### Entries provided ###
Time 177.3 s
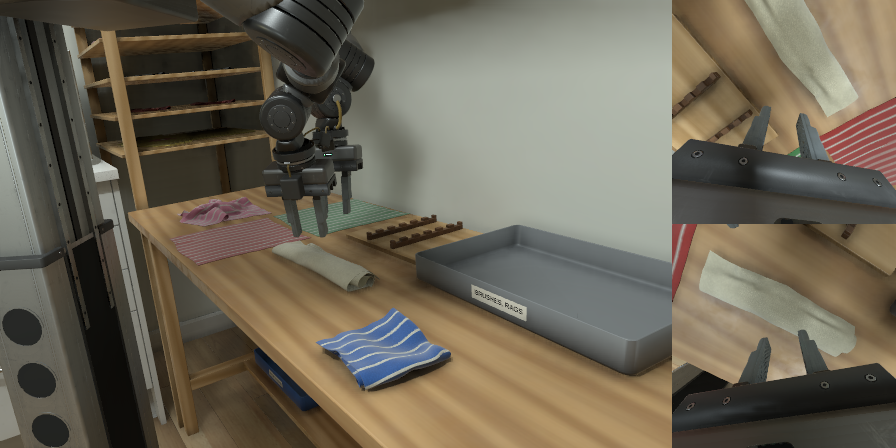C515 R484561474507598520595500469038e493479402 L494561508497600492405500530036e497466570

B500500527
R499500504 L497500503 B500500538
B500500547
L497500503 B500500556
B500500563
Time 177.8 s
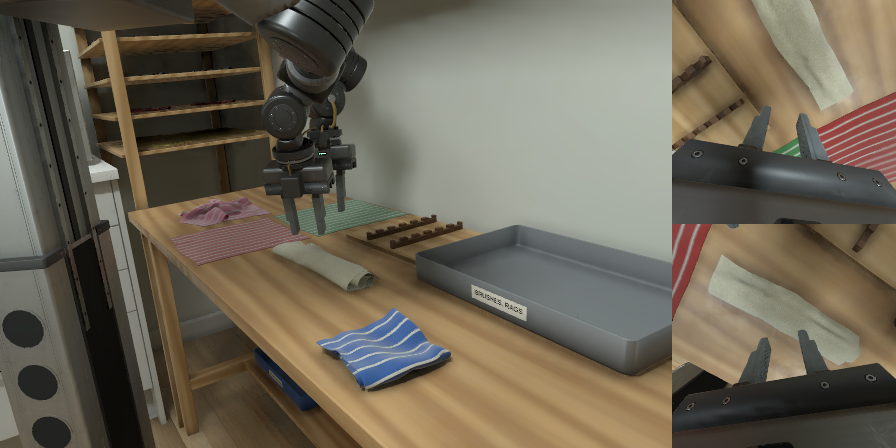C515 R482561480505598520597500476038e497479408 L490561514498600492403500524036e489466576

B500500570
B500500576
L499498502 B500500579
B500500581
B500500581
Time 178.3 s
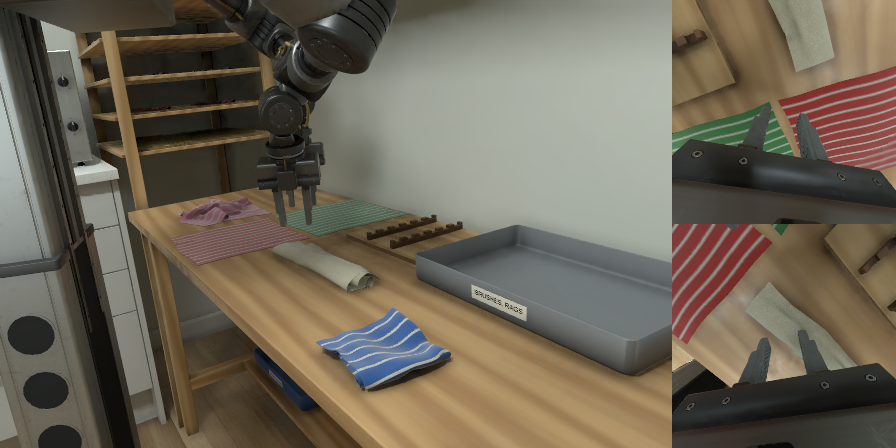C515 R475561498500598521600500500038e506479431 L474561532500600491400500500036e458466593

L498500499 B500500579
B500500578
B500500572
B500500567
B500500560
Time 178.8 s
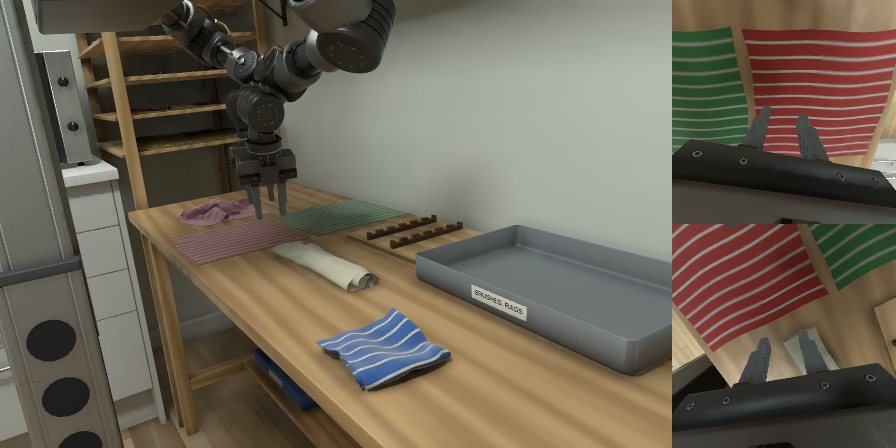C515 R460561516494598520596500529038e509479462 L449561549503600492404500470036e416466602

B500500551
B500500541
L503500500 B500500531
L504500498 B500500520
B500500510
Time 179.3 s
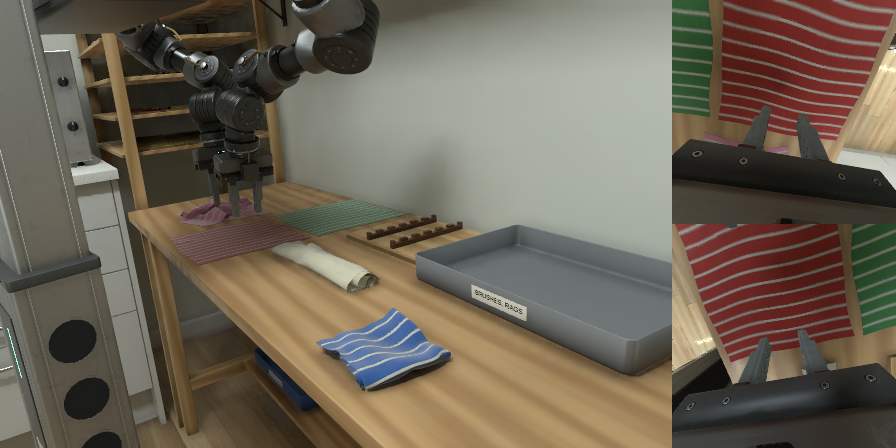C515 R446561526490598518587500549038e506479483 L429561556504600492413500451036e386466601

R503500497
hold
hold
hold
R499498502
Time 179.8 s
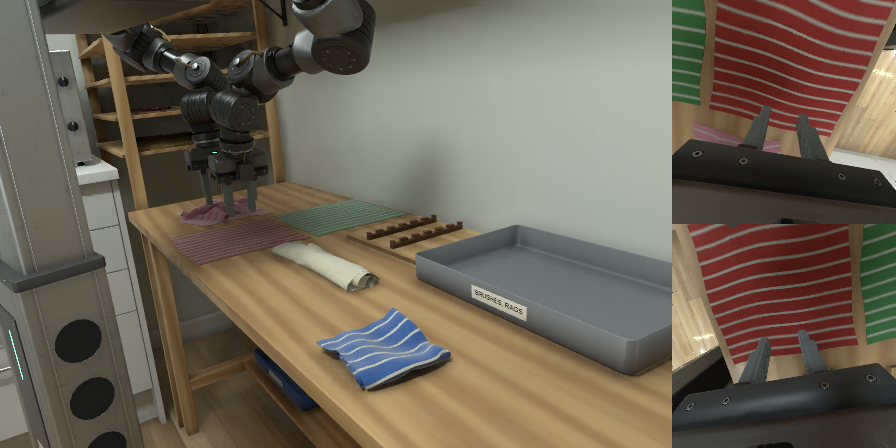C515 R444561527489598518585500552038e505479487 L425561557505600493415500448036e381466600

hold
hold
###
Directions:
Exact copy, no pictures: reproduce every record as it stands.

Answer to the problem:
Time 177.3 s
C515 R484561474507598520595500469038e493479402 L494561508497600492405500530036e497466570

B500500527
R499500504 L497500503 B500500538
B500500547
L497500503 B500500556
B500500563
Time 177.8 s
C515 R482561480505598520597500476038e497479408 L490561514498600492403500524036e489466576

B500500570
B500500576
L499498502 B500500579
B500500581
B500500581
Time 178.3 s
C515 R475561498500598521600500500038e506479431 L474561532500600491400500500036e458466593

L498500499 B500500579
B500500578
B500500572
B500500567
B500500560
Time 178.8 s
C515 R460561516494598520596500529038e509479462 L449561549503600492404500470036e416466602

B500500551
B500500541
L503500500 B500500531
L504500498 B500500520
B500500510
Time 179.3 s
C515 R446561526490598518587500549038e506479483 L429561556504600492413500451036e386466601

R503500497
hold
hold
hold
R499498502
Time 179.8 s
C515 R444561527489598518585500552038e505479487 L425561557505600493415500448036e381466600

hold
hold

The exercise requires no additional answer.